[Zope-CMF] Re: Five's local sitemanager, CMF, etc

Philipp von Weitershausen philipp at weitershausen.de
Mon Feb 26 18:06:10 EST 2007

On 26 Feb 2007, at 23:48 , Tres Seaver wrote:
>> I nowhere said anything about deprecation. All meant was to  
>> discourage
>> relying on acquisition when developing new tools. I think that  
>> deserves
>> a comment (I suggested nothing more). No deprecation warning or  
>> anything
>> necessary;.
> OK.  I do think we need to have some resistance to the "Zope2 is evil,
> Zope3 is wonderful" fundamentalism which sometimes shows up around  
> here.
>  Frankly, Zope3 *is* a cool library, but it does not address a  
> number of
> the scenarios Zope2 does, and maybe never will.

Yes. Zope 3 is can be seen as a set of libraries -- and a number of  

As far as acquisition (the concept) is concerned, I think the common  
perception is that Acquisition (the Zope 2 package) introduces pains,  
magic and unpredictability, whereas the way acquisition is  
implemented in Zope 3 (discrete places called sites from which you  
can acquire things after registering things explicitly) is a cleaner  
and more predictable concept.

I see this whole effort (making CMF tools available as utilities,  
etc.) a way to move from Acquisition (the Zope 2 package) to a better  
form of acquisition (using the Zope 3 Component Architecture). Such a  
process needs to be accompanied by clear statements what's encouraged  
and what's discouraged. That doesn't mean that the old way is "evil",  
but we can certainly give a clear recommandation as to what's better  
(not necessarily "wonderful" but better).

>>>> To get to the portal root / CMF site, I suggest a pattern that is
>>>> sometimes used in Zope3: We register the CMF site object as a  
>>>> utility
>>>> providing ICMFSite (or whatever). Then whichever code that's  
>>>> executed
>>>> below the portal (and that includes CMF tools) can do
>>>> getUtility(ICMFSite) to get to the site.
>>>> Adapters and subscription adapters should not be acquisition  
>>>> wrapped.
>>> They darn well better be able to get a wrapped context (which  
>>> means that
>>> the event *must* have a wrapped attribute) or they will be less than
>>> useless.
>> That's something else. Adapters and subscription adapters will get
>> whatever they are looked up with. If that's wrapped, fine. E.g. if  
>> you
>> do IWhatever(obj) and you got obj thru acquisition, then the  
>> IWhatever
>> adapter will see obj with all its acquisition glory. But The adapter
>> objects themselves shouldn't be wrapped.
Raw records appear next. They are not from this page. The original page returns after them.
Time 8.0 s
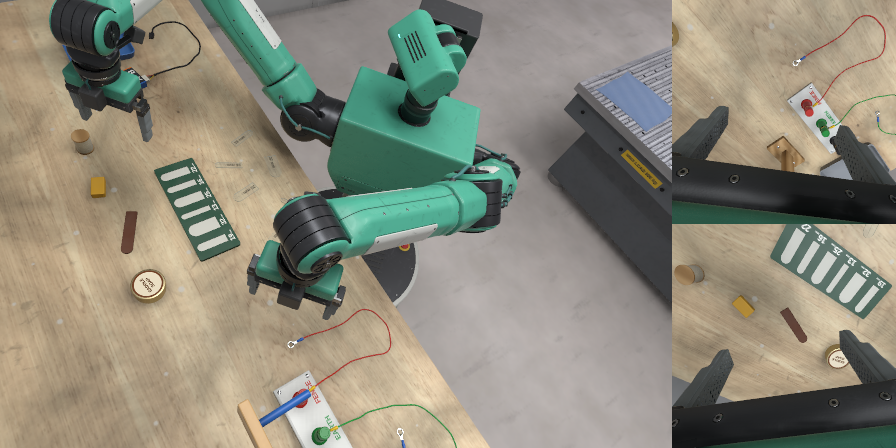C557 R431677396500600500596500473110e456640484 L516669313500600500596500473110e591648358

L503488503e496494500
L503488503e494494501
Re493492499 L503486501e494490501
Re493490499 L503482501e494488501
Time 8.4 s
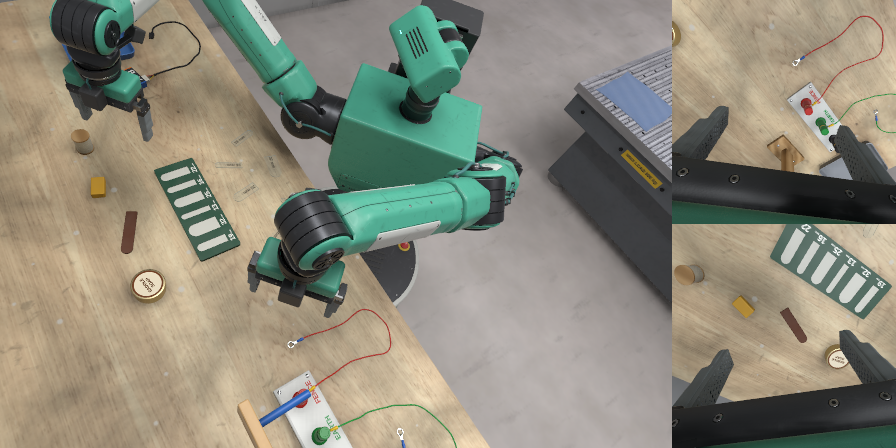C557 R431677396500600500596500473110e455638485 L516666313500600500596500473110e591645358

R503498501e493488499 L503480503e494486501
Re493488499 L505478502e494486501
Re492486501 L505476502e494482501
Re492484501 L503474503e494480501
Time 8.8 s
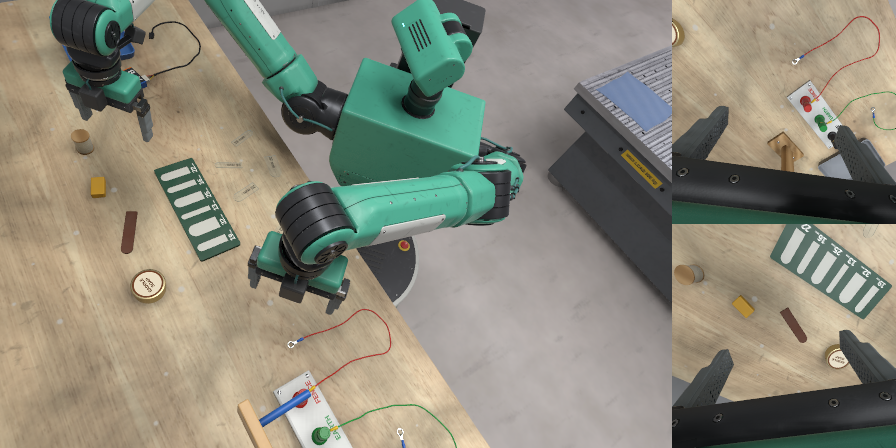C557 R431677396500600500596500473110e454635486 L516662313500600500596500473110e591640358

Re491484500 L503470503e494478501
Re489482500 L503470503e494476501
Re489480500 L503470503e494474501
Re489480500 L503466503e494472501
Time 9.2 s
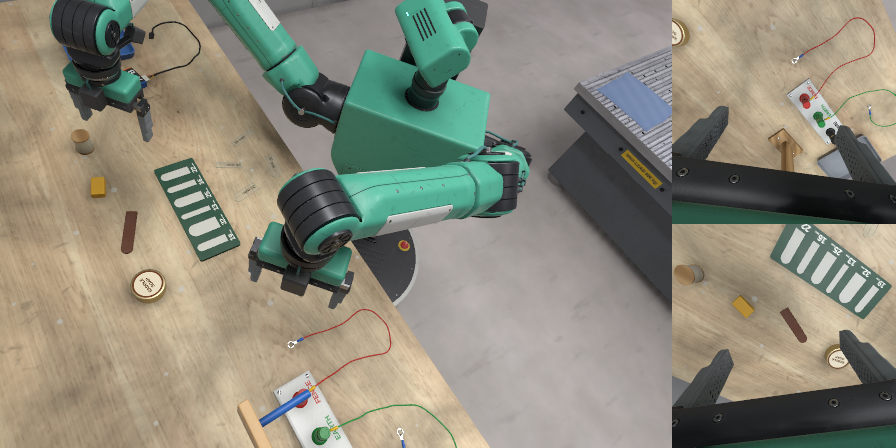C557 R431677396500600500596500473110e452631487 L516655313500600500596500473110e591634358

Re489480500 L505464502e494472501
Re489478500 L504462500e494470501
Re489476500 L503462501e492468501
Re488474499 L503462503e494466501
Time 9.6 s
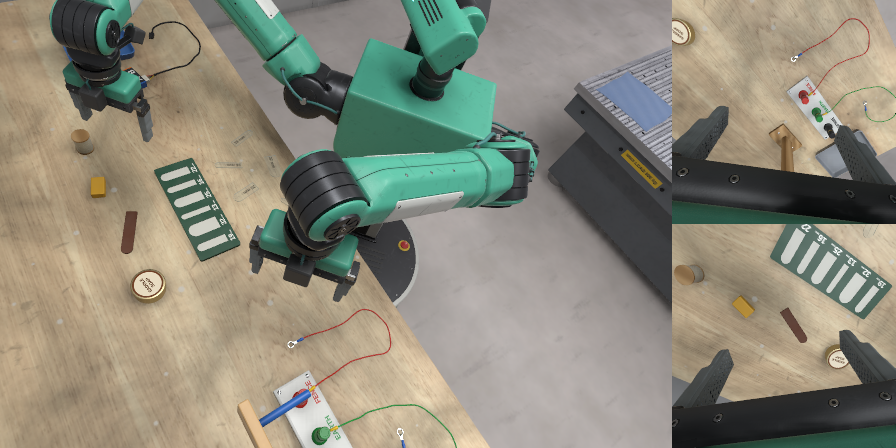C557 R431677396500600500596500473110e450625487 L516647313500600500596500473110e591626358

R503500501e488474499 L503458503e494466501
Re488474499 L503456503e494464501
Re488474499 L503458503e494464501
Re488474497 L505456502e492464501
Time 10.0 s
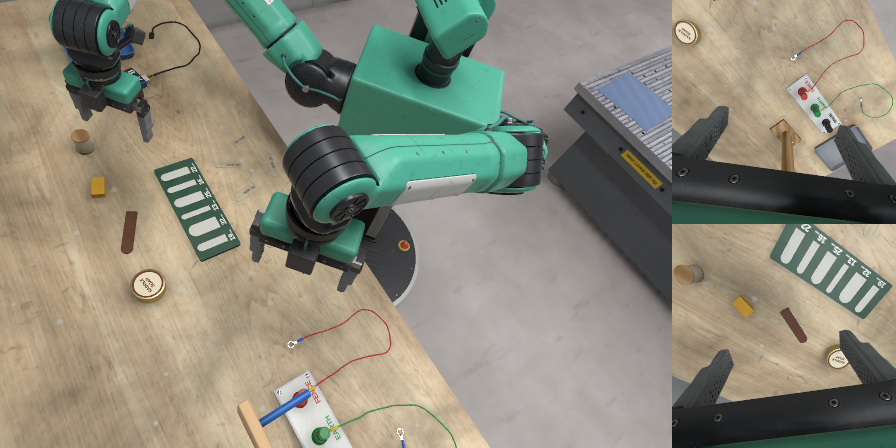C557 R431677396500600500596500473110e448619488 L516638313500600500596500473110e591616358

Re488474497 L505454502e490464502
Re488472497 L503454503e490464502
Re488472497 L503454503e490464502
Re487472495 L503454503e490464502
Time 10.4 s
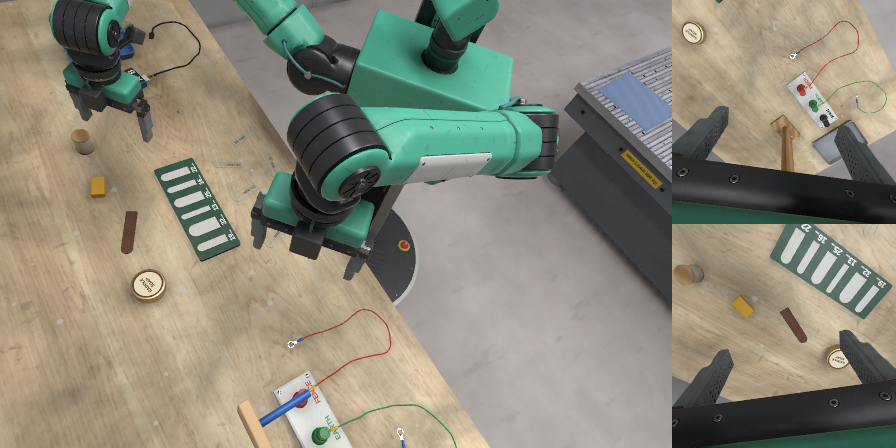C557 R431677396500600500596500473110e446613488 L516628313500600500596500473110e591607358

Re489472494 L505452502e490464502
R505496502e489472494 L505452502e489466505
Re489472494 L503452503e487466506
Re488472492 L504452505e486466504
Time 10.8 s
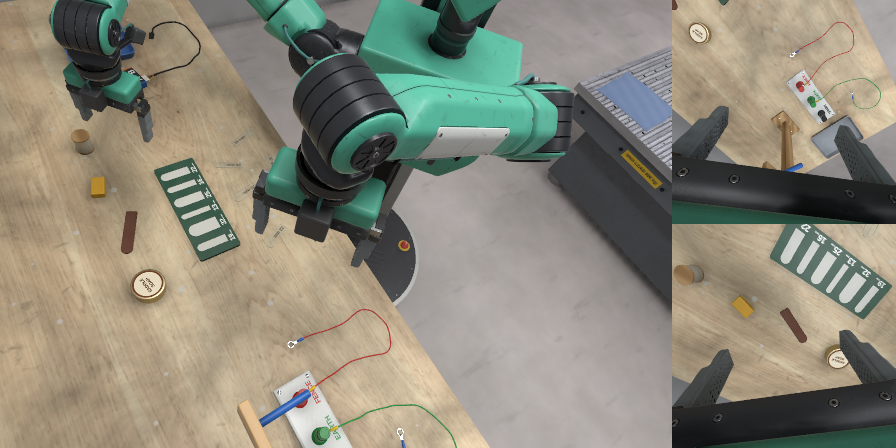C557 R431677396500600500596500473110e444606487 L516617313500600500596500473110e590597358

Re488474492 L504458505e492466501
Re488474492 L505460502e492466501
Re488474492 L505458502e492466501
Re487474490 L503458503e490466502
It would break, say, views
>> which happen to be adapters.
> I'll note that five views are already required to be acquisition  
> wrapped
> if they use any objects protected by Zope2 security machinery.

Yes, but their wrapping is a detail of the traversal and security  
machinery. Hence it happens during traversal, not during component  

>> Note that subscription adapters != subscribers. Subscribers don't  
>> return
>> objects upon lookup, they're just executed. Subscription adapters are
>> more like adapters.
> I don't know of such a distinction.  Please explain how one  
> registers a
> "subscription adapter".


More on subscribers vs. subscription adapters:

* "Subscribers" are the event subscribers we know: simple callables.  
They don't return anything (well, they return None :)), hence there's  
nothing to wrap or anything.

* "Subscription adapters" are like regular adapters (and they are  
implemented exactly like a regular adapter). The difference is in the  
lookup. Instead of getting exactly 0 or 1 adapter in the adaption,  
you get n adapters (where n=0,1,2,3...) with subscription adapters.  
Basically, instead of finding the most specific adapter, subscription  
adapters will return *all* applicable adapters. So their lookup is a  
bit like the one of subscribers, hence the name.